KCND

Bismarck, North Dakota; United States;
- Broadcast area: Bismarck-Mandan
- Frequency: 90.5 MHz (HD Radio)
- Branding: Prairie Public

Programming
- Format: Public radio; jazz, classical, news
- Subchannels: HD2: Relay of KFJM Grand Forks
- Network: Prairie Public Radio
- Affiliations: NPR

Ownership
- Owner: Prairie Public Broadcasting

History
- First air date: September 1, 1981
- Call sign meaning: "Capital of North Dakota"

Technical information
- Licensing authority: FCC
- Facility ID: 53317
- Class: C1
- ERP: 50,000 watts
- HAAT: 371 meters (1,217 ft)

Links
- Public license information: Public file; LMS;
- Webcast: Listen live
- Website: www.prairiepublic.org

= KCND =

Radio station in Bismarck, North Dakota

KCND (90.5 FM) is a public radio station licensed to Bismarck. It signed on the air in 1981 as Prairie Public Radio, which later became part of the statewide North Dakota Public Radio network, the entirety of which was later renamed Prairie Public Radio.

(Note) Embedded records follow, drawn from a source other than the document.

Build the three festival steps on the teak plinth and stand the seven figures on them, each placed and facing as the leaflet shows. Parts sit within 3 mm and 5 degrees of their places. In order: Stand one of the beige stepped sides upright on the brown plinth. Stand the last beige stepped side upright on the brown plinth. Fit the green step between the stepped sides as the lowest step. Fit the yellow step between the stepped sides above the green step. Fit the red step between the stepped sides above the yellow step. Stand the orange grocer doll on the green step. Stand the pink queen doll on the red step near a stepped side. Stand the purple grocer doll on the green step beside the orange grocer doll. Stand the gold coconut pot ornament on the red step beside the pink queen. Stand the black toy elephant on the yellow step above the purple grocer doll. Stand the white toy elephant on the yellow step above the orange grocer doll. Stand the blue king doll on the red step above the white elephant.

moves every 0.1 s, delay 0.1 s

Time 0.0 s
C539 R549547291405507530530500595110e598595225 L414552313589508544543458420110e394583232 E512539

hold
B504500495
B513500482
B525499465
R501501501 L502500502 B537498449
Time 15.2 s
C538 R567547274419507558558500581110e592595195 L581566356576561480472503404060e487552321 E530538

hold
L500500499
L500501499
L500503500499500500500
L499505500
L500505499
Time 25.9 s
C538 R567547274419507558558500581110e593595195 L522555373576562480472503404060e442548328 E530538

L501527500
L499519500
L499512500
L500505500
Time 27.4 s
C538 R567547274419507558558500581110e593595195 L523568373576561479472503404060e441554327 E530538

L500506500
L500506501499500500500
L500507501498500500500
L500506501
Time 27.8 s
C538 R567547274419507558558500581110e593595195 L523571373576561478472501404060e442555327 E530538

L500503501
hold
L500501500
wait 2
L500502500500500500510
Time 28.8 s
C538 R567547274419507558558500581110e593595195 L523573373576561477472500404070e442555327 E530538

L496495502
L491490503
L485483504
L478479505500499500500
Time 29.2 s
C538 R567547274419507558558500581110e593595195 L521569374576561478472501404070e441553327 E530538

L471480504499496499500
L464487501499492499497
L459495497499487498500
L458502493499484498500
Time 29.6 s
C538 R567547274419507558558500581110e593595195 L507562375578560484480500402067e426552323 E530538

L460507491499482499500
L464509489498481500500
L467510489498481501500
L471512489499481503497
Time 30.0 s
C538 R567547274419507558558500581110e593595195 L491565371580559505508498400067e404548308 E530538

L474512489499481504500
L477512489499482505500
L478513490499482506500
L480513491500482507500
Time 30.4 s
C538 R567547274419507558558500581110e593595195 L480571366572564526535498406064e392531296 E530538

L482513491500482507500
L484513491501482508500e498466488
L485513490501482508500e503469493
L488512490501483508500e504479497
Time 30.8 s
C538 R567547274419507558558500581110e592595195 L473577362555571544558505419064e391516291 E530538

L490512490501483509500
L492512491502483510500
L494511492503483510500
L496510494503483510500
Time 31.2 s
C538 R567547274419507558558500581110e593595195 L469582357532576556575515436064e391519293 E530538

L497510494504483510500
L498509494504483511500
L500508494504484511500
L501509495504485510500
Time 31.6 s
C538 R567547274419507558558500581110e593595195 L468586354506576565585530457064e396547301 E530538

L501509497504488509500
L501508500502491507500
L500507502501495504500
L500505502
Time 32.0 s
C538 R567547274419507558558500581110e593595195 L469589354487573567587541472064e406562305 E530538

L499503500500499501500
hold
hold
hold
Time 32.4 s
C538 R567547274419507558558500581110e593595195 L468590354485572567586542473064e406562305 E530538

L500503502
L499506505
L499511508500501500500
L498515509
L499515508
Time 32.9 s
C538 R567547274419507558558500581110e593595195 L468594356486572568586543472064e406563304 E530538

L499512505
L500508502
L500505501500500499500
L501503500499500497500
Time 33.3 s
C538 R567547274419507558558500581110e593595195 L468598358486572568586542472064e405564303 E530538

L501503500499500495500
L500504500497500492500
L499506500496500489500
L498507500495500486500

It currently broadcasts with an effective radiated power of 50 kW on 90.5 MHz.

News Director Dave Thompson worked at KCND for over 40 years, becoming one of the most recognizable voices in North Dakota journalism. He was the first person to speak on Prairie Public’s radio network when KCND-FM launched on September 1, 1981, and remained a key figure in the station’s news coverage for decades.